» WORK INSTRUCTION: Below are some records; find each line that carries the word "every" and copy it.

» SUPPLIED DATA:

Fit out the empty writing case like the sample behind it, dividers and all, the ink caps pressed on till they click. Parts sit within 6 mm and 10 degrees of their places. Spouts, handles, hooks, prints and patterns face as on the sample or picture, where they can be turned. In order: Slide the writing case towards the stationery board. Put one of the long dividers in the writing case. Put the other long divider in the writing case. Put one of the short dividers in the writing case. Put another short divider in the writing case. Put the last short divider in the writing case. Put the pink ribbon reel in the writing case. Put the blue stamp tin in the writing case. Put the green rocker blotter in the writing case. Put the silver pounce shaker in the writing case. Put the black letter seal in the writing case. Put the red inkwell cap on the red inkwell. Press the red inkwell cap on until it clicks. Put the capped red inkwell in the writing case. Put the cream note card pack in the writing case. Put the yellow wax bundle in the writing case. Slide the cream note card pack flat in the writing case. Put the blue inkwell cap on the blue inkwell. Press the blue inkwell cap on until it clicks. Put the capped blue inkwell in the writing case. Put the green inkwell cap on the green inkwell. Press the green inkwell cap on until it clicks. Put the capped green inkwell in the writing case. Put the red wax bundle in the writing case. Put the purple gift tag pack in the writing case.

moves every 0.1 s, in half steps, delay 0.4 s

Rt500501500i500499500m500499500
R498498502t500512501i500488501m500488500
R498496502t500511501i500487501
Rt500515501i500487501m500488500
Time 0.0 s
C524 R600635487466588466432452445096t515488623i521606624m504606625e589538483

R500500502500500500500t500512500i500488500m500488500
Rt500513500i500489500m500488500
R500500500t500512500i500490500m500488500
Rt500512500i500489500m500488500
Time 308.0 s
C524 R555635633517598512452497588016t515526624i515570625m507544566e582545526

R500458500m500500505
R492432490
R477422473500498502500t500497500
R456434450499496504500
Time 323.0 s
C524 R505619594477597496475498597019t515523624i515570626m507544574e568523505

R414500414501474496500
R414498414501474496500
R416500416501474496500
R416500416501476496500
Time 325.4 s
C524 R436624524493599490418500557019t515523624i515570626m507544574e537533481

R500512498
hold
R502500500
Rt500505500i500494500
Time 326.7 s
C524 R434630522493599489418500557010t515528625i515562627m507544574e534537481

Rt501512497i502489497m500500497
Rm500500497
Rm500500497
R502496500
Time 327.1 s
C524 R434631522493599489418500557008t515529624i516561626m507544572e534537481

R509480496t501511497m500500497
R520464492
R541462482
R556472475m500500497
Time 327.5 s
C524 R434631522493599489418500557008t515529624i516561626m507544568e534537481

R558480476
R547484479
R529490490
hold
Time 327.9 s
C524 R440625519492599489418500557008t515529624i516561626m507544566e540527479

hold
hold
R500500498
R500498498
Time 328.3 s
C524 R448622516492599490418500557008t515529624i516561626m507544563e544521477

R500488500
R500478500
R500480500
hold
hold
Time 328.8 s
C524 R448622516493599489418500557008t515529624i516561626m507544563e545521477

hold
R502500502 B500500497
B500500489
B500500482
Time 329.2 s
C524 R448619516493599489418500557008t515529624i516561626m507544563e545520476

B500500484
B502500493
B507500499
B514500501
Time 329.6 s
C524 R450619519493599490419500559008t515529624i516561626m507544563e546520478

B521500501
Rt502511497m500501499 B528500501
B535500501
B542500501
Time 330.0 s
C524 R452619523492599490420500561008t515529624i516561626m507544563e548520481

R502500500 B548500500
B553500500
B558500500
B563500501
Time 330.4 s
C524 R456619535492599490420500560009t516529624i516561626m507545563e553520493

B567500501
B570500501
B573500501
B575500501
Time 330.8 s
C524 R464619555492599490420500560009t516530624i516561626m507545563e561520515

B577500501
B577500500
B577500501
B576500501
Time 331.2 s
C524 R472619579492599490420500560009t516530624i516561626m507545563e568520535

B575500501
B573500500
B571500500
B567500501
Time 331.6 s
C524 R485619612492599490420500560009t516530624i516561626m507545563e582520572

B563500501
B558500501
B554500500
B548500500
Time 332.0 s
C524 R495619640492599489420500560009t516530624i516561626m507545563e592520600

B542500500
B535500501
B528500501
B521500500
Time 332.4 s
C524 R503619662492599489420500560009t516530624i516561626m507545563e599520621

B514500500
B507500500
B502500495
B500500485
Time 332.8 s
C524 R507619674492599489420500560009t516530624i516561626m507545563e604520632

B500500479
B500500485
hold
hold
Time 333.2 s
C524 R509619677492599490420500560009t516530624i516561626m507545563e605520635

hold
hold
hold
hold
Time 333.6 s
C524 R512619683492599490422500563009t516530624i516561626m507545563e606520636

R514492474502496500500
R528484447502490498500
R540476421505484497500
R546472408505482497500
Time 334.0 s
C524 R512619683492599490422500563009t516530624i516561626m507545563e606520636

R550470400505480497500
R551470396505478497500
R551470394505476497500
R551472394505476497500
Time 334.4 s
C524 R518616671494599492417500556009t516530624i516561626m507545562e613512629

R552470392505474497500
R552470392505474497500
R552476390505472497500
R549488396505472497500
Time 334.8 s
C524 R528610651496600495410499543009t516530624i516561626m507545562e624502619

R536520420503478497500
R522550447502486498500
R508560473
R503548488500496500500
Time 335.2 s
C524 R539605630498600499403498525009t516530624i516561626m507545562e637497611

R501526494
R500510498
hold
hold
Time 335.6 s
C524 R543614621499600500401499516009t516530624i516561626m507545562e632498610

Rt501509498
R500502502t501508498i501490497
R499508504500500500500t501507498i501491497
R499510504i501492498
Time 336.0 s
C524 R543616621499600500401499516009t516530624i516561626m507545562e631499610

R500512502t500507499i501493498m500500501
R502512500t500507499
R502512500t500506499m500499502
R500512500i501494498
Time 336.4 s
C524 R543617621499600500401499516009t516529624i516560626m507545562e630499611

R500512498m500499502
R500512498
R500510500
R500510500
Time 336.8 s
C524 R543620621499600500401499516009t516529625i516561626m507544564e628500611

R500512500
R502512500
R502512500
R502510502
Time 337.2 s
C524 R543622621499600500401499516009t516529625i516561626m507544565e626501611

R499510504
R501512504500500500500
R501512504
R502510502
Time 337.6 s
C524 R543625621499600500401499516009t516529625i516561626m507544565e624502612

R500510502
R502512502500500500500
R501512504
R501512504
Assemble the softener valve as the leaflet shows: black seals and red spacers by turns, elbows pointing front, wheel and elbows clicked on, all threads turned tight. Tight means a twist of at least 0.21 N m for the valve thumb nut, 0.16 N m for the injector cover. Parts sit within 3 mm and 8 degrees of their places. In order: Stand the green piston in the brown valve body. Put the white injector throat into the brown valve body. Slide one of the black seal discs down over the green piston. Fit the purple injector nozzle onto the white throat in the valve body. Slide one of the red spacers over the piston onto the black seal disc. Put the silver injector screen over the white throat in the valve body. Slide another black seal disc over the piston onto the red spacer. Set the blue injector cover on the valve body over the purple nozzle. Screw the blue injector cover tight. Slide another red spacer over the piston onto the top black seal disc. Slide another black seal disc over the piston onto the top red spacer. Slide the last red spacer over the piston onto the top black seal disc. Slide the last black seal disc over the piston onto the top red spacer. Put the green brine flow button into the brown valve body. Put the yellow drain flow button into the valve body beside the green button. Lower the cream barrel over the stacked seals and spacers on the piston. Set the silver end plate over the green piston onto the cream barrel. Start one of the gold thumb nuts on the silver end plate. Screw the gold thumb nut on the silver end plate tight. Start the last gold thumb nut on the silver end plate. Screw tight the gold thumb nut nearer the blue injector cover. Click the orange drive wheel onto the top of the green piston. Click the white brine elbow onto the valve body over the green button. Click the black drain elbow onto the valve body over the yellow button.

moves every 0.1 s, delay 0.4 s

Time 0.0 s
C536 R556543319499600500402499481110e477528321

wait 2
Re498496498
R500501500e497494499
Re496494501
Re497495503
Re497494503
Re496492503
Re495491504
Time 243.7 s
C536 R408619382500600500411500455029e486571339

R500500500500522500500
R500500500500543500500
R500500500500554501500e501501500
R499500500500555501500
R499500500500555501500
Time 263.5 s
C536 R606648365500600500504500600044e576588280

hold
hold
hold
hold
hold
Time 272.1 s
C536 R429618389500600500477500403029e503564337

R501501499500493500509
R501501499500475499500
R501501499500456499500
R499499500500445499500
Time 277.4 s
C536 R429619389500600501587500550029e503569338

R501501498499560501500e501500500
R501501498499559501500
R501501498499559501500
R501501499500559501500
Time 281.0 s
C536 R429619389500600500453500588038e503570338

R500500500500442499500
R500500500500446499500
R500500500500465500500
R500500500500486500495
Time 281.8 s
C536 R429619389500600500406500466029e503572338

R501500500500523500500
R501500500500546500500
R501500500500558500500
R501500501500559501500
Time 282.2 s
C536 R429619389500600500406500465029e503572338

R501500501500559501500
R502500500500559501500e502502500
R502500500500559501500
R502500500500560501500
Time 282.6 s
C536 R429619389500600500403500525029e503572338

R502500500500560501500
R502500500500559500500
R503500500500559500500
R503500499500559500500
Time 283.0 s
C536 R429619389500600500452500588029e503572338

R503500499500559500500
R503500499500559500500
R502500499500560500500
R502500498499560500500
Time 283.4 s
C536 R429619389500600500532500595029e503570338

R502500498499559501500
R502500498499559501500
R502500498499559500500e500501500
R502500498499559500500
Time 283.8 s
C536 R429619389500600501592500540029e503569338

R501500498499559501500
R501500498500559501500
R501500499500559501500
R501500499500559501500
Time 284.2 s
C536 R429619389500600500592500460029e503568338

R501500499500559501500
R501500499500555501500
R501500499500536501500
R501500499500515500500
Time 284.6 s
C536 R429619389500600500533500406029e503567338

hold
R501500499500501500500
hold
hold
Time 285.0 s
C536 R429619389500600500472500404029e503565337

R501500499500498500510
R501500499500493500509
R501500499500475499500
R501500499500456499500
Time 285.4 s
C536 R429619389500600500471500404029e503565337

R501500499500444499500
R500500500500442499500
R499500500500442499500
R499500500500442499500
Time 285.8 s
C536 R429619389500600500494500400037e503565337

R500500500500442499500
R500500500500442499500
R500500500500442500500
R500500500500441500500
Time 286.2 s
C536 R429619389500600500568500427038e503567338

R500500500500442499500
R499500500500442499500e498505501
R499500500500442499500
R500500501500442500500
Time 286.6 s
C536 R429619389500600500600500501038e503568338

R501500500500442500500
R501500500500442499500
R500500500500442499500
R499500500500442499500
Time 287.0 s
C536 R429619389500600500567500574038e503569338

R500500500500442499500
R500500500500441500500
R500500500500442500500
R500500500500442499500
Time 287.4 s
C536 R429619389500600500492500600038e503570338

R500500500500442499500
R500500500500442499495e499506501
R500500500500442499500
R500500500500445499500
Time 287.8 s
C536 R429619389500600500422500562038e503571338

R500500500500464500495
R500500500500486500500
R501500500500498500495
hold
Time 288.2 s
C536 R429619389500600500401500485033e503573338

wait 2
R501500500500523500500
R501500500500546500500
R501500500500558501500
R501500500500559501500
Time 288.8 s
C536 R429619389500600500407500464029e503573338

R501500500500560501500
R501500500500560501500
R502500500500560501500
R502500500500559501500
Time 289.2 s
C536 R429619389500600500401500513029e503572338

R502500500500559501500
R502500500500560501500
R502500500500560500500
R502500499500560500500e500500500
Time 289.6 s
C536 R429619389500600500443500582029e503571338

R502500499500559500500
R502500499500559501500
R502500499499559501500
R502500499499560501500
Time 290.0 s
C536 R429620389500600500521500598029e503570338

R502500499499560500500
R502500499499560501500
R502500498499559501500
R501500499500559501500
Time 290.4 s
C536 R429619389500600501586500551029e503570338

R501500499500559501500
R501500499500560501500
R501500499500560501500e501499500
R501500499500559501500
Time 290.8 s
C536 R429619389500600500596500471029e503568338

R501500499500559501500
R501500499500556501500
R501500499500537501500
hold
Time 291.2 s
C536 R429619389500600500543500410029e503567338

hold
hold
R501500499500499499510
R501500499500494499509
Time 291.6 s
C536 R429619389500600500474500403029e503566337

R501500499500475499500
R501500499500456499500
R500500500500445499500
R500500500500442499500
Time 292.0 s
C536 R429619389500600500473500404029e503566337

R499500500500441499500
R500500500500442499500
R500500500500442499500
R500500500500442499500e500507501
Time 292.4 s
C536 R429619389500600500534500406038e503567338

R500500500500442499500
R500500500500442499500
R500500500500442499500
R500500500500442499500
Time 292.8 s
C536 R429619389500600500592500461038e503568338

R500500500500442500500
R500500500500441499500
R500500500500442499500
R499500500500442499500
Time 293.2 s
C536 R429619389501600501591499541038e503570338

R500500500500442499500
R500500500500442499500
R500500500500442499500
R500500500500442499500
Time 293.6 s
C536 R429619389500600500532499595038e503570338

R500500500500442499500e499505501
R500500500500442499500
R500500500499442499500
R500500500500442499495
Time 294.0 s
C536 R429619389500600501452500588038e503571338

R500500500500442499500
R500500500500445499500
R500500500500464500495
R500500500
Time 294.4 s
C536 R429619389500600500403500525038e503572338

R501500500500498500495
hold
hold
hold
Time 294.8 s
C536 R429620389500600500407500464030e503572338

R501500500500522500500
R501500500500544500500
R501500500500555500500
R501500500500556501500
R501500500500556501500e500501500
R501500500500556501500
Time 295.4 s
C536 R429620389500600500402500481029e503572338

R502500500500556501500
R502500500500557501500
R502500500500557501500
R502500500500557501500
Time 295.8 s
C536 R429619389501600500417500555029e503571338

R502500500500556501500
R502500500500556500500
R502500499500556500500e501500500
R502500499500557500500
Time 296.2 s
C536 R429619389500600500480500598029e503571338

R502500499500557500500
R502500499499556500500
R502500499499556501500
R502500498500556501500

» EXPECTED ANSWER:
moves every 0.1 s, in half steps, delay 0.4 s
moves every 0.1 s, delay 0.4 s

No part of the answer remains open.